Figure 3. The Fas/FADD bridge in the DISC: binding of full length FADD and the key role of Fas opening in vivo

a, Overlay of the structure of full length FADD* (pdb entry: 2gf5; orange) onto the Fas/FADD complex structure. The last helix of the DD of unbound FADD (red dot) shifts to avoid clashing with the newly formed Fas C-helix in the Fas/FADD complex. b, Conformational change in full length FADD. Proteins were expressed separately, and His-tagged versions of the DD of FADD, or full length FADD, were mixed with untagged Fas. Ni-NTA chromatography demonstrates that full length FADD shows reduced initial binding to the Fas DD, when compared to the FADD DD protein. c, While initial binding of full length FADD to Fas DD is reduced, prolonged incubation leads to the formation of DISC-like structures. Incubation of both proteins overnight led to the formation of ring-like structures with a strong tendency to form clusters as determined using electron microscopy. Displayed are single ring-like structures and clusters from several images. Due to their strong tendency to self-adhere no consistent monolayer for thorough evaluation could be generated to date. d/e, Propagating Fas opening results in hyperactive Fas. (d) Location of Ile313 in closed (unbound, orange) and open (complex, green) form of Fas. (e) Huh7 cells transfected with Fas I313D show elevated cell death, assessed by Annexin V reactivity, compared to Fas wt upon stimulation with Fas Antibody (left, standard deviations, n=3), FasL (middle), and also in the absence of a stimulus (right). Equal cell surface Fas expression was confirmed by FACS and immunoblot (data not shown). *Full length FADD refers to the well characterized FADD F25Y mutant (see Supplementary Methods)
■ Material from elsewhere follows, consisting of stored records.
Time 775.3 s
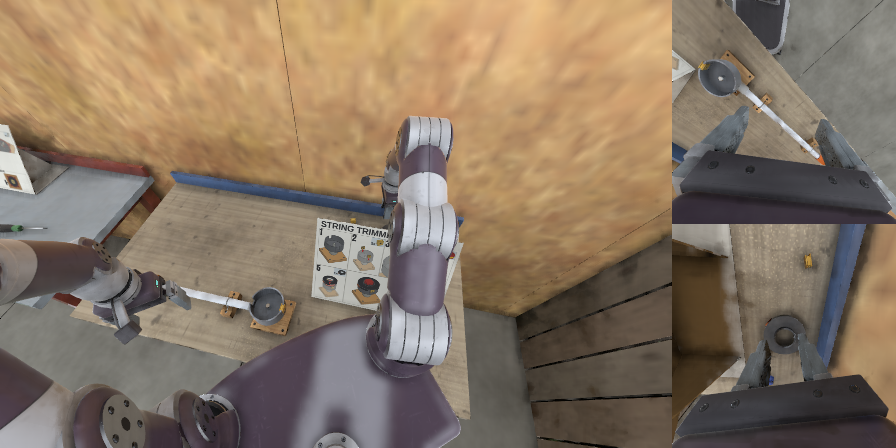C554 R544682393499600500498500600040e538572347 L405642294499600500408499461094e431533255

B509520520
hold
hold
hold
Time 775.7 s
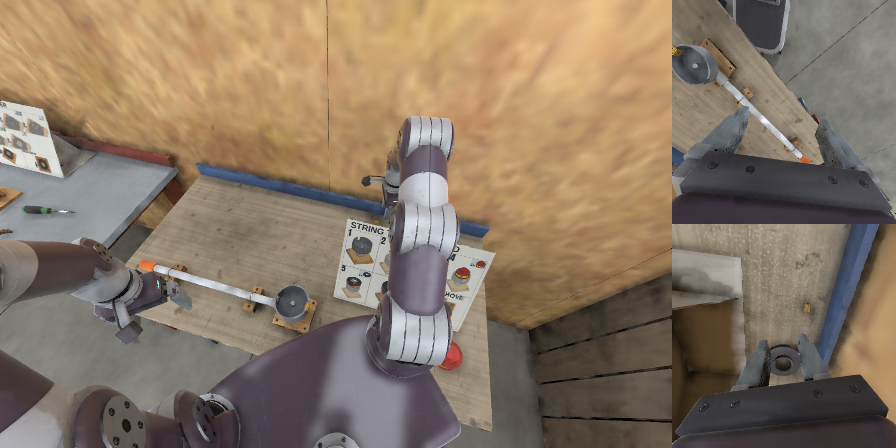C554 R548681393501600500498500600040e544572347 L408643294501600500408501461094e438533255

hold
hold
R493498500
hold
Figure 4. Model of DISC formation: mechanism of receptor signaling through clustering

Schematic illustrating DISC formation. a, Model for Fas opening. Like in any two state model, it can be assumed that the closed and open form of Fas exist in equilibrium. In the absence of an apoptotic signal the equilibrium between closed and open forms of Fas strongly favors the closed form while open forms are unstable. Upon an apoptotic stimulus the equilibrium shifts to favor the open form of Fas. Fas molecules are brought together by Fas ligand in a permissive environment dependent on several factors including lipid rafts and membrane constitution. The close proximity of Fas DDs now allows for stem helices to interact leading to stabilization of the open form. b, Opening and formation of the Fas/Fas bridge links trimeric DD units defined in earlier studies (Supplementary Table 2), which are formed by globular regions of the open Fas. FADD can now bind to the open Fas molecules further stabilizing the bridge. The consequence is processive interlinked DISC formation and clustering in which open Fas molecules interacting via their globular domains are linked by a multitude of weak Fas/FADD bridges leading to overall stable DISC clusters. This permits activation of caspase-8, presumable by proximity enforced dimerization, and induction of Apoptosis.